The report looked at the operating costs for current coal plants, which are older and have largely paid off their capital costs, up against natural gas plants that have also paid off their capital costs. The operating costs also included all the necessary upgrades to bring the coal plants in line with pollution and carbon dioxide regulations. That yielded 329 coal units that are economically uncompetitive, or a total of 59 gigawatts of electricity-generating capacity — 17 percent of the 347 gigawatts of coal power throughout the United States.

Ripe-for-Retirement-2013-Update-Generator-Map-e1386715276991
Image Credit: Union of Concerned Scientists

Chip in a few dollars a month to help support independent cleantech coverage that helps to accelerate the cleantech revolution!

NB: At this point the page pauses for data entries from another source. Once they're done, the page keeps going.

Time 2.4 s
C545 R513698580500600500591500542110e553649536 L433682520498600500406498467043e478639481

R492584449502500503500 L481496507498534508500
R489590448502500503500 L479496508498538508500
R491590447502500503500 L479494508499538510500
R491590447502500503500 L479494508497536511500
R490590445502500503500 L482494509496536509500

That number of uneconomic coal units could also get considerably larger depending on what the future holds. If a price of $20 per ton of carbon dioxide emissions were to be put in place, 131 gigawatts would be uncompetitive. If the production tax credit (PTC) for wind energy is preserved, 71 gigawatts of current coal capacity will be uncompetitive by comparison, versus just 22 gigawatts if the PTC is allowed to expire.

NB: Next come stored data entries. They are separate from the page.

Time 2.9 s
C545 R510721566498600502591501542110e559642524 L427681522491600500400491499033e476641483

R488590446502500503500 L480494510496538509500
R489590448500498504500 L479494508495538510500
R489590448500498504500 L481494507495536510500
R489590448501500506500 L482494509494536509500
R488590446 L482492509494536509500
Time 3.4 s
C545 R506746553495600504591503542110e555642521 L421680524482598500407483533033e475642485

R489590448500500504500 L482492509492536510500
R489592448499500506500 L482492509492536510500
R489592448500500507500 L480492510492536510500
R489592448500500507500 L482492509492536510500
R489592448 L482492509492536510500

Ripe-for-Retirement-2013-Update-Scenario-Summary-Chart-e1386715451611
Image Credit: Union of Concerned Scientists

The points about the carbon price and the PTC are especially noteworthy. Right now the economic playing field is tilted in favor of fossil fuels, because their price on the marketdoesn’t factor in the damage done by climate change.

A price on carbon, through either a carbon tax or a cap-and-trade system, would be the most effective correction. (In fact, most analysis suggests the appropriate price for carbon emissions is considerably higher than $20 per ton.) Alternative policies like the PTC or the upcoming carbon dioxide regulations from the Environmental Protection Agency aren’t as efficient as a direct price, but they approach the same effect.

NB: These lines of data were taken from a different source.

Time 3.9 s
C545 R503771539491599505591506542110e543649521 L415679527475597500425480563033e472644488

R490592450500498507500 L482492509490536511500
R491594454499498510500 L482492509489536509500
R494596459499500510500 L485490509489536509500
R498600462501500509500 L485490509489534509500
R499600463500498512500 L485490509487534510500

The reasons these plants are being undercut by other sources of energy are myriad. For one thing, they averaged 45 years in age — well past the 30-year life span for most coal plants. That means they’re less advanced, less efficient, and more expensive to operate. As a result, they’re already run less than other plants for purely business reasons, even before factoring in the climate-related concern that, being old and inefficient, they’re also quite dirty.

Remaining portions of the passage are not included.